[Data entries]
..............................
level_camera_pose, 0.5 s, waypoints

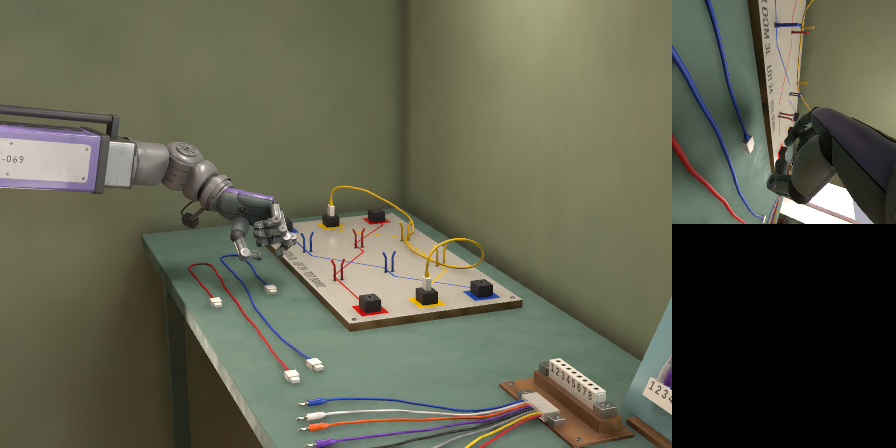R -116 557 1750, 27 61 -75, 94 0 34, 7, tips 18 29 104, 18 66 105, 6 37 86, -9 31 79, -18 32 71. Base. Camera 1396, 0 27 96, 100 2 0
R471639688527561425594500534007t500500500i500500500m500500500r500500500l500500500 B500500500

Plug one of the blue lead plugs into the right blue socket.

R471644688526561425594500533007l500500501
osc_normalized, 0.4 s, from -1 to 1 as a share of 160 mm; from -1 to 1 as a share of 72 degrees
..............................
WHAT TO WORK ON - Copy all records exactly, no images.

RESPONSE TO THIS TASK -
level_camera_pose, 0.5 s, waypoints

R -116 557 1750, 27 61 -75, 94 0 34, 7, tips 18 29 104, 18 66 105, 6 37 86, -9 31 79, -18 32 71. Base. Camera 1396, 0 27 96, 100 2 0
R471639688527561425594500534007t500500500i500500500m500500500r500500500l500500500 B500500500

Plug one of the blue lead plugs into the right blue socket.

R471644688526561425594500533007l500500501
osc_normalized, 0.4 s, from -1 to 1 as a share of 160 mm; from -1 to 1 as a share of 72 degrees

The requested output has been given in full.